Listener Chris S. asks: 

Is the Federal Reserve required to change interest rates in 1/4 point increments? Why not tenths?

The Federal Reserve hiked interest rates by 0.25% last month, and it’s planning to raise its key benchmark rate six more times this year — including at its meeting next week. 

The Fed can go years without changing rates, but when it does it always goes up or down in multiples of 25 basis points. The central bank’s decision to adjust rates by multiples of a quarter percentage began more than 30 years ago, back in late 1989, under Fed Chair Alan Greenspan.

“The Fed really didn’t start targeting the federal funds rate explicitly until the late 1980s,” Daniel L. Thornton, an economist and former advisor at the Federal Reserve Bank of St. Louis, told Marketplace. The Federal Reserve then began publicly announcing these targets in 1994.
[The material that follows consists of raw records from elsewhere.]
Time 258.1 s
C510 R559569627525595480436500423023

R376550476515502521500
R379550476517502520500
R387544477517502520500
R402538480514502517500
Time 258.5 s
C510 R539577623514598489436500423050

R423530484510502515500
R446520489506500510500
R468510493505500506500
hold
“I think it’s just one of those things they got comfortable with,” Thornton said. 

While there’s a lot of science that goes into economics, sometimes there are rules of thumb that economists just stick with, according to Gary Richardson, an economics professor at the University of California, Irvine and a former Fed historian. 

The Fed wasn’t seeking out the optimal percentage, he explained. “They started doing a quarter point, and it worked OK because it was clear and it was infrequent and gradual,” Richardson said. 

Other countries outside of the U.S. also change their rates in quarter percentages, such as Norway and Indonesia. However, others have changed them by tenths of a percent, like China.

“If you’re going to do smaller increments, then you need to make more frequent decisions,” Richardson said. “The FOMC might think their current schedule of eight meetings a year is the right frequency.”

More frequent meetings could be a hassle for staff, Richardson noted. The Fed has blackout periods a couple of weeks before its FOMC meetings during which employees can’t engage in certain financial transactions.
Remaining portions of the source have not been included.